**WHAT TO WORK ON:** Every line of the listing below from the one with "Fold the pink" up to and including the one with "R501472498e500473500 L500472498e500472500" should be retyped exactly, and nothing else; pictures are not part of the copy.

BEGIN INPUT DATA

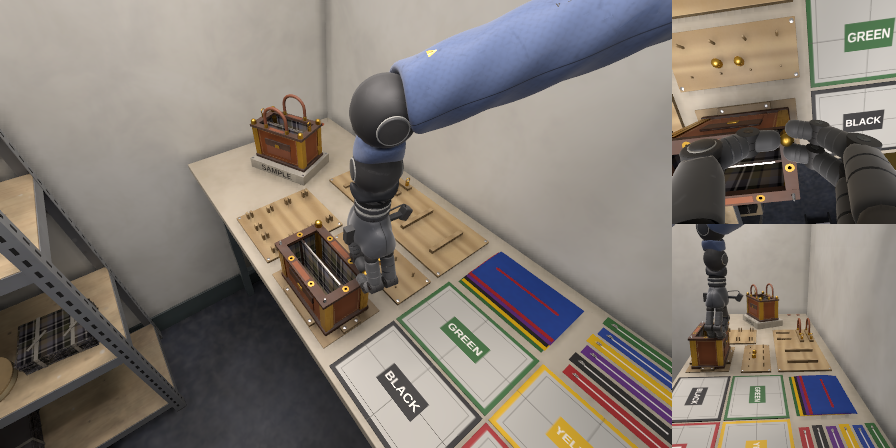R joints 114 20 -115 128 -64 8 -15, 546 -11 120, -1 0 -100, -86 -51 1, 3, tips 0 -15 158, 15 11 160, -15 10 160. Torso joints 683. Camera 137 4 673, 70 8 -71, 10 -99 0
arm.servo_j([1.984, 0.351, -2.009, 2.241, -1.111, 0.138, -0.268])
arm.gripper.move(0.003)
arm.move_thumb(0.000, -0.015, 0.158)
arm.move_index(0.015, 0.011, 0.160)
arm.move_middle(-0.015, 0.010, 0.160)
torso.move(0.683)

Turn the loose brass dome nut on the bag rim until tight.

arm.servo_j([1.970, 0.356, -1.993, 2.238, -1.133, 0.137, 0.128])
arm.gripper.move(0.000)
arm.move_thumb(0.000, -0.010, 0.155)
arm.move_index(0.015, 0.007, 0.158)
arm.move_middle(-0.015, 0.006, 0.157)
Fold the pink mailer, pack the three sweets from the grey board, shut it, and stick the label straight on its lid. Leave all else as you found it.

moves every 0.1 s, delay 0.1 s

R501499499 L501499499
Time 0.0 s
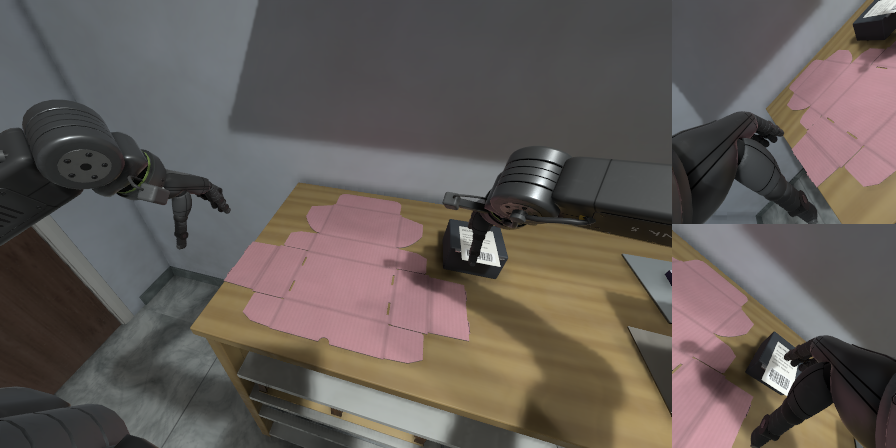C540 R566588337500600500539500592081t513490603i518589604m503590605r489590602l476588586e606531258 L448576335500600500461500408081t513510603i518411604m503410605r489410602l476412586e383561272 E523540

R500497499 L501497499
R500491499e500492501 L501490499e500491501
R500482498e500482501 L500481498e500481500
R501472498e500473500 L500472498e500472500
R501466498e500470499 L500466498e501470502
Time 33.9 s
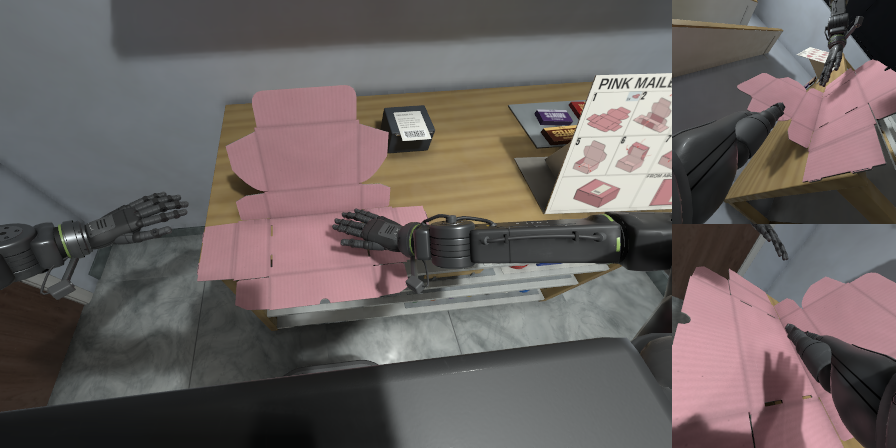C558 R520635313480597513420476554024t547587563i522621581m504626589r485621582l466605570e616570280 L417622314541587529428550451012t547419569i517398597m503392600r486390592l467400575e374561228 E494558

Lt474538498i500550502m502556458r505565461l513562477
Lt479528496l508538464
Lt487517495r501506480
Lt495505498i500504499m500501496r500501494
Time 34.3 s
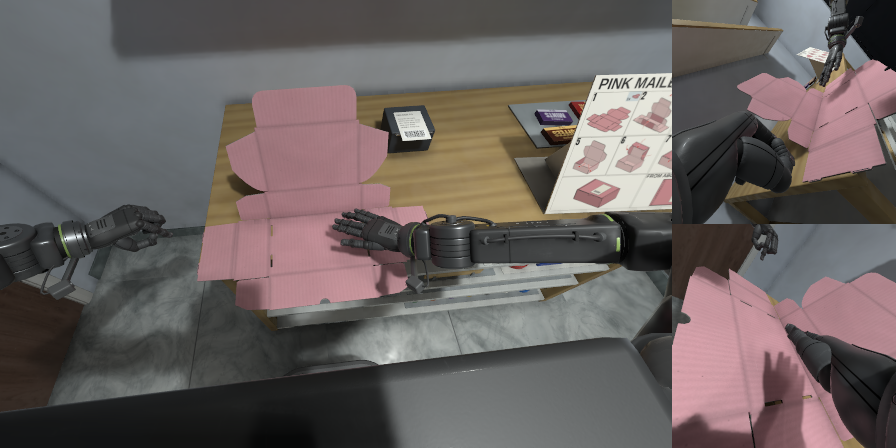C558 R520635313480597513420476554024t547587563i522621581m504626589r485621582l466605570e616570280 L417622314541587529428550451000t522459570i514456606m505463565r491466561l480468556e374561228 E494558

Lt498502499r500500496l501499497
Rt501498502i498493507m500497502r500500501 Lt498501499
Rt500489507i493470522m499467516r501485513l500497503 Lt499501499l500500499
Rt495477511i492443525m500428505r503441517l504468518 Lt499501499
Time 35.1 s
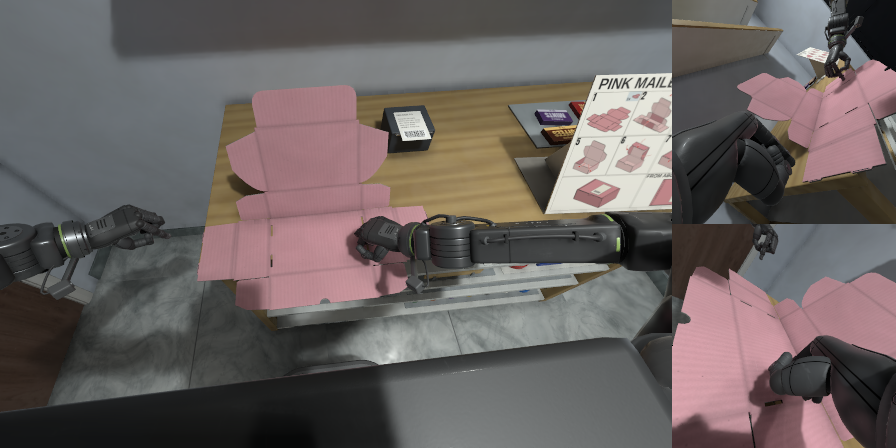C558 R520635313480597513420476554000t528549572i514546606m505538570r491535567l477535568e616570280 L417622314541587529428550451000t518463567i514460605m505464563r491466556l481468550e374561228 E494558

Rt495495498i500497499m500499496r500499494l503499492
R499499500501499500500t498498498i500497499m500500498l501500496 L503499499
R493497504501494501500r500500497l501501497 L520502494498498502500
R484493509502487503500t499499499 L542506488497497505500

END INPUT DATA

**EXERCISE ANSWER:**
Fold the pink mailer, pack the three sweets from the grey board, shut it, and stick the label straight on its lid. Leave all else as you found it.

moves every 0.1 s, delay 0.1 s

R501499499 L501499499
Time 0.0 s
C540 R566588337500600500539500592081t513490603i518589604m503590605r489590602l476588586e606531258 L448576335500600500461500408081t513510603i518411604m503410605r489410602l476412586e383561272 E523540

R500497499 L501497499
R500491499e500492501 L501490499e500491501
R500482498e500482501 L500481498e500481500
R501472498e500473500 L500472498e500472500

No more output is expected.